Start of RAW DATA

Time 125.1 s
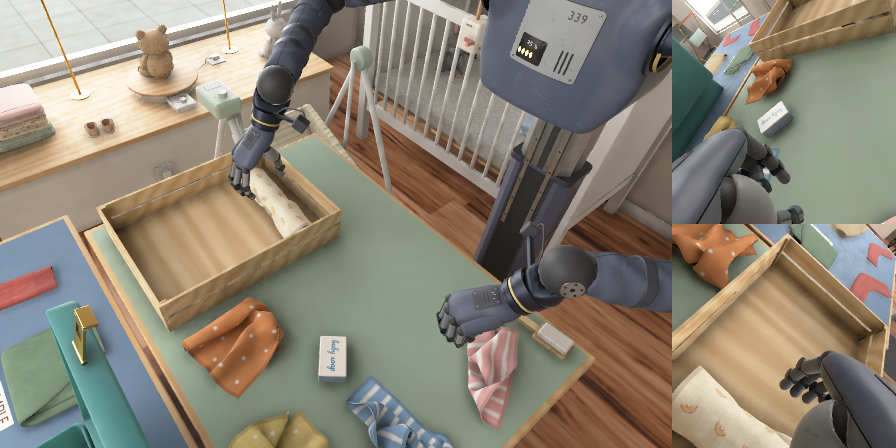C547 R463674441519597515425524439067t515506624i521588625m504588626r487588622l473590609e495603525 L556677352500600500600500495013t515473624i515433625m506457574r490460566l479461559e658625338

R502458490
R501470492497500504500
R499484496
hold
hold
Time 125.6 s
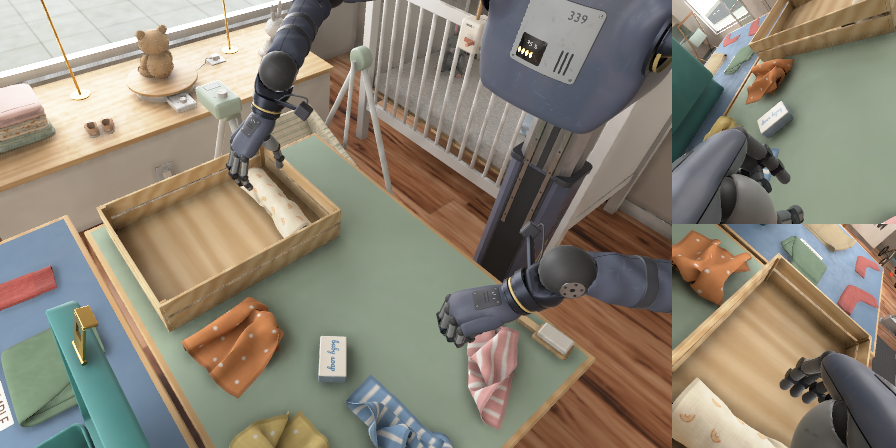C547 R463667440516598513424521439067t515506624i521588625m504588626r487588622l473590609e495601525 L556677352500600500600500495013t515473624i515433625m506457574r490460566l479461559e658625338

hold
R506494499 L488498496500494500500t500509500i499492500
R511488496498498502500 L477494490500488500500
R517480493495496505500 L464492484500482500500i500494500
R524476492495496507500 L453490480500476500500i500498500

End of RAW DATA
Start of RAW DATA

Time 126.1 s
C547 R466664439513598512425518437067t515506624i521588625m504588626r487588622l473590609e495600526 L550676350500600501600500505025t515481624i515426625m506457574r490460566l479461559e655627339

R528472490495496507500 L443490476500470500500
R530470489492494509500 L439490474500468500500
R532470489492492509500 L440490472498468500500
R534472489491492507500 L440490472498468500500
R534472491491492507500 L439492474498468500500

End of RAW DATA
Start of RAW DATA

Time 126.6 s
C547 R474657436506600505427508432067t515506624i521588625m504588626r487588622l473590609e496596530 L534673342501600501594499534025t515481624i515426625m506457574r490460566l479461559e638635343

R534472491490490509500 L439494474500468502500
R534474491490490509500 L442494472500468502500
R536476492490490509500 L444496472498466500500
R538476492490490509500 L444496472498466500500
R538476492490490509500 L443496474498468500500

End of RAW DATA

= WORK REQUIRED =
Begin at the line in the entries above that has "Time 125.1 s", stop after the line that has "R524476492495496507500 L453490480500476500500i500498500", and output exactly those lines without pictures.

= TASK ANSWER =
Time 125.1 s
C547 R463674441519597515425524439067t515506624i521588625m504588626r487588622l473590609e495603525 L556677352500600500600500495013t515473624i515433625m506457574r490460566l479461559e658625338

R502458490
R501470492497500504500
R499484496
hold
hold
Time 125.6 s
C547 R463667440516598513424521439067t515506624i521588625m504588626r487588622l473590609e495601525 L556677352500600500600500495013t515473624i515433625m506457574r490460566l479461559e658625338

hold
R506494499 L488498496500494500500t500509500i499492500
R511488496498498502500 L477494490500488500500
R517480493495496505500 L464492484500482500500i500494500
R524476492495496507500 L453490480500476500500i500498500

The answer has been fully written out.